To achieve the targeted exports, business-friendly policies should be ensured for the industry to grow and further achieve enhanced targets. Our industry is currently not equipped to achieve significant target within a shorter period since there are numerous time-consuming issues including the development of infrastructure, etc. to become a true player in the world market. However, there is a will and potential in the textile industry to play for the economic turnaround and achieve the targets if it is incentivised properly.
Under these circumstances it is pertinent to immediately restore the SRO 1125 i.e. zero rating for the textile supply chain or reduce tax to 5 percent across the value chain. Capturing organised retail sector worth $12 billion is only possible if lower sales tax is applied across the value chain. As lower tax rate will garner higher revenues as greater volumes will be subject to a lower sales tax rate.

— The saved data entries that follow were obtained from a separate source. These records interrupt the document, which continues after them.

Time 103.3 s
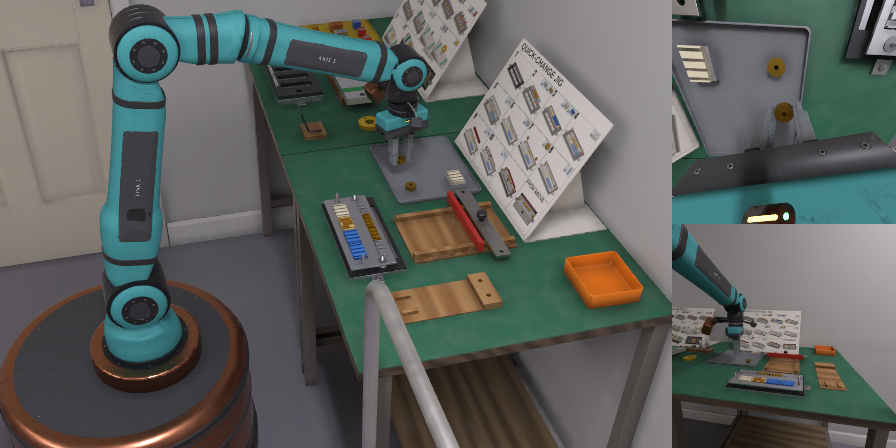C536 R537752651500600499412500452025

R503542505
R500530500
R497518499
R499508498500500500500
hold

Furthermore, incentive to cheat or smuggle will also be discouraged. As a result, domestic market will be documented and largely “Made in Pakistan”. It is high time for government to re-evaluate its economic direction in order to move forward on the path of economic development & growth by encouraging businesses. On contrary if the government decides to remain indifferent to the needs of the industry, it will only result in de-industrialisation, huge liquidity crisis, a precipitous fall in exports and unemployment.